Expenses so far - plywood, carpenter charge - 2100

Pending items

Making a 2.5 inch hole on the top
Painting inside and outside
Adding 4 LED lamps on inner side of TOP
Getting a thick non reflective glass to press the big books

Expected cost - 3000 Rs

With this, anyone can scan a book with a normal digital camera or mobile phone.
This is portable.

Once we did this, we can add more improvements for the next scan boxes.

gnuanwar · 2019-08-30T03:55:31Z

Srini check Kalyan recommendations
[30/08, 7:42 AM] kalyan greenbooks: Design to be improved
[30/08, 7:45 AM] kalyan greenbooks: Lots of glare will be there in this design. Lights to be away from camera area. If you want I give you physical drawing. I think I have it.

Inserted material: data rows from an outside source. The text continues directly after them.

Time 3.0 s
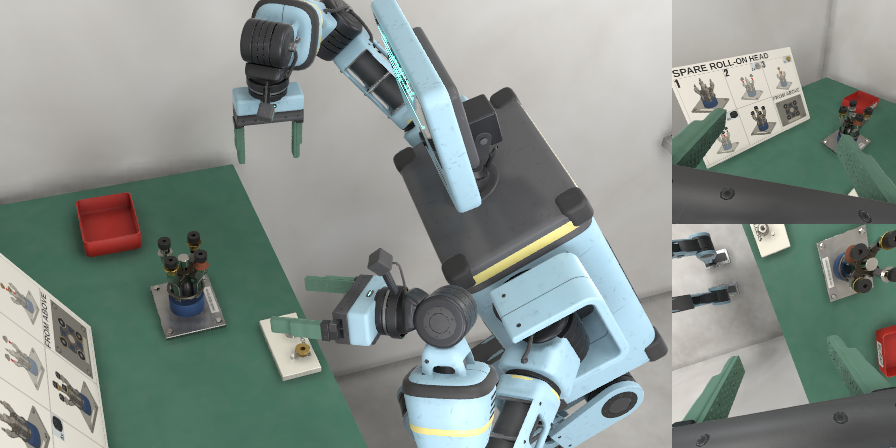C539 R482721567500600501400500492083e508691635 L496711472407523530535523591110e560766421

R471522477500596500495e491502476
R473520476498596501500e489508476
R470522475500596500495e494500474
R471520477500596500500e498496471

You may try with that.
[30/08, 9:08 AM] Gnuanwar: Ok give me the drawing we try tell me when I need to collect

tshrinivasan · 2019-08-30T07:25:30Z

http://techforelders.blogspot.com/2012/12/blog-post.html
Found here a good alternate.

Have to fit the lights on the side walls and fit white sheets in between.

tshrinivasan · 2019-09-04T11:19:29Z

Added a hole on the top for 2.5 inches diameter.

Added two lights on both inner sides.

Added a 8mm thickness glass of 15 x 17 inch size, to press the big books.

Adding a glass, adds more reflections. Exploring on how to avoid this.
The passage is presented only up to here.